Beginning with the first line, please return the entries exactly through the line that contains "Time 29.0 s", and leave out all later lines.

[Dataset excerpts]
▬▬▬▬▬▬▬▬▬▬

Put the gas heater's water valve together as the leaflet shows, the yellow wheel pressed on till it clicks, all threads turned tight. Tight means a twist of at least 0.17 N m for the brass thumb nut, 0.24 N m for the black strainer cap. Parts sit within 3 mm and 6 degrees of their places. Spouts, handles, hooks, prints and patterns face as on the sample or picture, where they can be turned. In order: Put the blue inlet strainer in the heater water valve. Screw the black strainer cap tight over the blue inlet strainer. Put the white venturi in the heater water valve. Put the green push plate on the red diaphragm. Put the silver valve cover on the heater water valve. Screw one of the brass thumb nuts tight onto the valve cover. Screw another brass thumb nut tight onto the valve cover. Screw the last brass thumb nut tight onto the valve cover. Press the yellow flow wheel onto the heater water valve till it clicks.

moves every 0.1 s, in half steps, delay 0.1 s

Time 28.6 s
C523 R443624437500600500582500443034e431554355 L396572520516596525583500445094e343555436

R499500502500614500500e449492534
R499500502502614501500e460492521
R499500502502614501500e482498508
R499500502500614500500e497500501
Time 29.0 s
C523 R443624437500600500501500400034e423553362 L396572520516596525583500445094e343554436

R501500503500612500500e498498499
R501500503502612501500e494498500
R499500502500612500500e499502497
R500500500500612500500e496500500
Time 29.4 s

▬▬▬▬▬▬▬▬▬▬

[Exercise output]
Put the gas heater's water valve together as the leaflet shows, the yellow wheel pressed on till it clicks, all threads turned tight. Tight means a twist of at least 0.17 N m for the brass thumb nut, 0.24 N m for the black strainer cap. Parts sit within 3 mm and 6 degrees of their places. Spouts, handles, hooks, prints and patterns face as on the sample or picture, where they can be turned. In order: Put the blue inlet strainer in the heater water valve. Screw the black strainer cap tight over the blue inlet strainer. Put the white venturi in the heater water valve. Put the green push plate on the red diaphragm. Put the silver valve cover on the heater water valve. Screw one of the brass thumb nuts tight onto the valve cover. Screw another brass thumb nut tight onto the valve cover. Screw the last brass thumb nut tight onto the valve cover. Press the yellow flow wheel onto the heater water valve till it clicks.

moves every 0.1 s, in half steps, delay 0.1 s

Time 28.6 s
C523 R443624437500600500582500443034e431554355 L396572520516596525583500445094e343555436

R499500502500614500500e449492534
R499500502502614501500e460492521
R499500502502614501500e482498508
R499500502500614500500e497500501
Time 29.0 s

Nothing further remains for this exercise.